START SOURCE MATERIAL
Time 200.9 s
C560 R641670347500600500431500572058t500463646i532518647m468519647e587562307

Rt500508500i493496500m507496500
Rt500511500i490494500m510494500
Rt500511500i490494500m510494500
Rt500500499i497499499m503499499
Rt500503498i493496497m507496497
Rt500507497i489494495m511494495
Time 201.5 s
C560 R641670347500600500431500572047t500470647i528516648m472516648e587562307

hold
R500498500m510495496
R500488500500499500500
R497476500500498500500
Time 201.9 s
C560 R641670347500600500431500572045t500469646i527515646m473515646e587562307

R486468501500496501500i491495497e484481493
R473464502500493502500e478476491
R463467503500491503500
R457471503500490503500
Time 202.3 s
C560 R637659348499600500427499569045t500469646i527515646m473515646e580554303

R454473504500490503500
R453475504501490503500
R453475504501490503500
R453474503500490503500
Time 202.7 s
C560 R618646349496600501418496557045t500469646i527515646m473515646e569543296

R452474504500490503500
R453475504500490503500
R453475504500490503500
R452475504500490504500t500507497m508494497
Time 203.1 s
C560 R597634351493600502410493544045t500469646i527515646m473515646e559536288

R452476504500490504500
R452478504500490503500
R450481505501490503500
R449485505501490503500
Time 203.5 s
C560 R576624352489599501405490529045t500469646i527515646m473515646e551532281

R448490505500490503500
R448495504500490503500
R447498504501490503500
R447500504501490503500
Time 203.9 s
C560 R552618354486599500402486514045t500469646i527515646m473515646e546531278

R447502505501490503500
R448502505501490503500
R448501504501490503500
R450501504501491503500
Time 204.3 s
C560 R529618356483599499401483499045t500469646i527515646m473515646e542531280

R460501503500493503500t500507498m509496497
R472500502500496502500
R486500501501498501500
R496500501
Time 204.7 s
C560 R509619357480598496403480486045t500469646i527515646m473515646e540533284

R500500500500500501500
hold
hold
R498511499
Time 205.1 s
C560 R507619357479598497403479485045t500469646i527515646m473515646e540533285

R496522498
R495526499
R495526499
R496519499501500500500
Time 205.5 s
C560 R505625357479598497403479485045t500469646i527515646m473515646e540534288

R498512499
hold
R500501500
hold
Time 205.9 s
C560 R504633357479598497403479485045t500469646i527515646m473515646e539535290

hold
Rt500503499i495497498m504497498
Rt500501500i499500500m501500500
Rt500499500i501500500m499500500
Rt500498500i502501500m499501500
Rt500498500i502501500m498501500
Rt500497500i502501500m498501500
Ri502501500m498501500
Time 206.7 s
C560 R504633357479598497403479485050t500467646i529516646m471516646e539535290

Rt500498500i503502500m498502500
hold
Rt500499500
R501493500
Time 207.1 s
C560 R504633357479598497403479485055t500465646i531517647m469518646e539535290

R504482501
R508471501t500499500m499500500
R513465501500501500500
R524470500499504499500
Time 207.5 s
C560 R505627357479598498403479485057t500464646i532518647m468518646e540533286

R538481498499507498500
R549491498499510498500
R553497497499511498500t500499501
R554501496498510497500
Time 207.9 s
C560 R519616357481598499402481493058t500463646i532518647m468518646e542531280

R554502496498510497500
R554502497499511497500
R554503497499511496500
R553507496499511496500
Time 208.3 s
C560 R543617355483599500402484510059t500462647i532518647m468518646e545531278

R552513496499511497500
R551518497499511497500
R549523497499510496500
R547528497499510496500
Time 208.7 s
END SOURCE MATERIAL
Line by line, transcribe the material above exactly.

Time 200.9 s
C560 R641670347500600500431500572058t500463646i532518647m468519647e587562307

Rt500508500i493496500m507496500
Rt500511500i490494500m510494500
Rt500511500i490494500m510494500
Rt500500499i497499499m503499499
Rt500503498i493496497m507496497
Rt500507497i489494495m511494495
Time 201.5 s
C560 R641670347500600500431500572047t500470647i528516648m472516648e587562307

hold
R500498500m510495496
R500488500500499500500
R497476500500498500500
Time 201.9 s
C560 R641670347500600500431500572045t500469646i527515646m473515646e587562307

R486468501500496501500i491495497e484481493
R473464502500493502500e478476491
R463467503500491503500
R457471503500490503500
Time 202.3 s
C560 R637659348499600500427499569045t500469646i527515646m473515646e580554303

R454473504500490503500
R453475504501490503500
R453475504501490503500
R453474503500490503500
Time 202.7 s
C560 R618646349496600501418496557045t500469646i527515646m473515646e569543296

R452474504500490503500
R453475504500490503500
R453475504500490503500
R452475504500490504500t500507497m508494497
Time 203.1 s
C560 R597634351493600502410493544045t500469646i527515646m473515646e559536288

R452476504500490504500
R452478504500490503500
R450481505501490503500
R449485505501490503500
Time 203.5 s
C560 R576624352489599501405490529045t500469646i527515646m473515646e551532281

R448490505500490503500
R448495504500490503500
R447498504501490503500
R447500504501490503500
Time 203.9 s
C560 R552618354486599500402486514045t500469646i527515646m473515646e546531278

R447502505501490503500
R448502505501490503500
R448501504501490503500
R450501504501491503500
Time 204.3 s
C560 R529618356483599499401483499045t500469646i527515646m473515646e542531280

R460501503500493503500t500507498m509496497
R472500502500496502500
R486500501501498501500
R496500501
Time 204.7 s
C560 R509619357480598496403480486045t500469646i527515646m473515646e540533284

R500500500500500501500
hold
hold
R498511499
Time 205.1 s
C560 R507619357479598497403479485045t500469646i527515646m473515646e540533285

R496522498
R495526499
R495526499
R496519499501500500500
Time 205.5 s
C560 R505625357479598497403479485045t500469646i527515646m473515646e540534288

R498512499
hold
R500501500
hold
Time 205.9 s
C560 R504633357479598497403479485045t500469646i527515646m473515646e539535290

hold
Rt500503499i495497498m504497498
Rt500501500i499500500m501500500
Rt500499500i501500500m499500500
Rt500498500i502501500m499501500
Rt500498500i502501500m498501500
Rt500497500i502501500m498501500
Ri502501500m498501500
Time 206.7 s
C560 R504633357479598497403479485050t500467646i529516646m471516646e539535290

Rt500498500i503502500m498502500
hold
Rt500499500
R501493500
Time 207.1 s
C560 R504633357479598497403479485055t500465646i531517647m469518646e539535290

R504482501
R508471501t500499500m499500500
R513465501500501500500
R524470500499504499500
Time 207.5 s
C560 R505627357479598498403479485057t500464646i532518647m468518646e540533286

R538481498499507498500
R549491498499510498500
R553497497499511498500t500499501
R554501496498510497500
Time 207.9 s
C560 R519616357481598499402481493058t500463646i532518647m468518646e542531280

R554502496498510497500
R554502497499511497500
R554503497499511496500
R553507496499511496500
Time 208.3 s
C560 R543617355483599500402484510059t500462647i532518647m468518646e545531278

R552513496499511497500
R551518497499511497500
R549523497499510496500
R547528497499510496500
Time 208.7 s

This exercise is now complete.